SAPC.SFM: Stochastic Approximation Principal Component Analysis
In SFM: A Package for Analyzing Skew Factor Models
SAPC.SFM R Documentation
Stochastic Approximation Principal Component Analysis
Description
This function calculates several metrics for the SAPC method,
including the estimated factor loadings and uniquenesses, and various
error metrics comparing the estimated matrices with the true matrices.
Usage
SAPC.SFM(x, m, A, D, p)
Arguments
x
The data used in the SAPC analysis.
m
The number of common factors.
A
The true factor loadings matrix.
D
The true uniquenesses matrix.
p
The number of variables.
Value
A list of metrics including:
Asa
Estimated factor loadings matrix obtained from the SAPC analysis.
Dsa
Estimated uniquenesses vector obtained from the SAPC analysis.
MSESigmaA
Mean squared error of the estimated factor loadings (Asa) compared to the true loadings (A).
MSESigmaD
Mean squared error of the estimated uniquenesses (Dsa) compared to the true uniquenesses (D).
LSigmaA
Loss metric for the estimated factor loadings (Asa), indicating the relative error compared to the true loadings (A).
LSigmaD
Loss metric for the estimated uniquenesses (Dsa), indicating the relative error compared to the true uniquenesses (D).
Examples
p = 10
m = 5
n = 2000
mu = t(matrix(rep(runif(p, 0, 100), n), p, n))

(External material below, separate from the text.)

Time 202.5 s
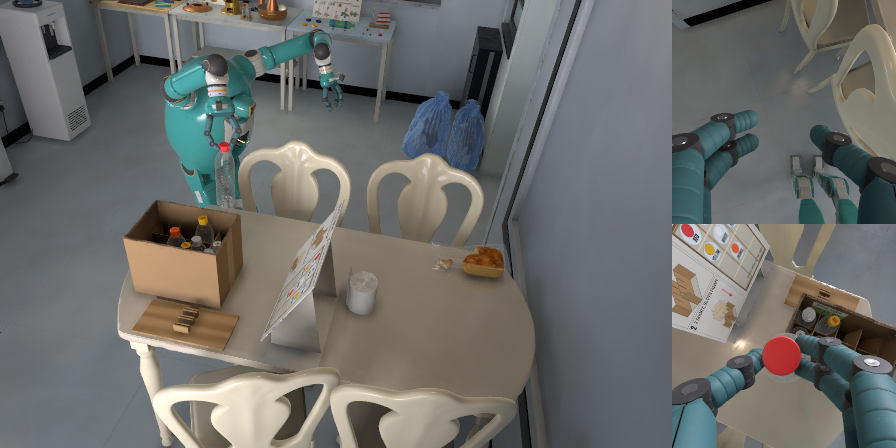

mu0 = as.matrix(runif(m, 0))
sigma0 = diag(runif(m, 1))
F = matrix(MASS::mvrnorm(n, mu0, sigma0), nrow = n)
A = matrix(runif(p * m, -1, 1), nrow = p)
xi = 5
omega = 2
alpha = 5
r <- sn::rsn(n * p, omega = omega, alpha = alpha)
D0 = omega * diag(p)
D = diag(D0)
epsilon = matrix(r, nrow = n)
data = mu + F %*% t(A) + epsilon
result <- SAPC.SFM(data, m = m, A = A, D = D, p = p)
print(result)
SFM documentation built on April 15, 2025, 5:09 p.m.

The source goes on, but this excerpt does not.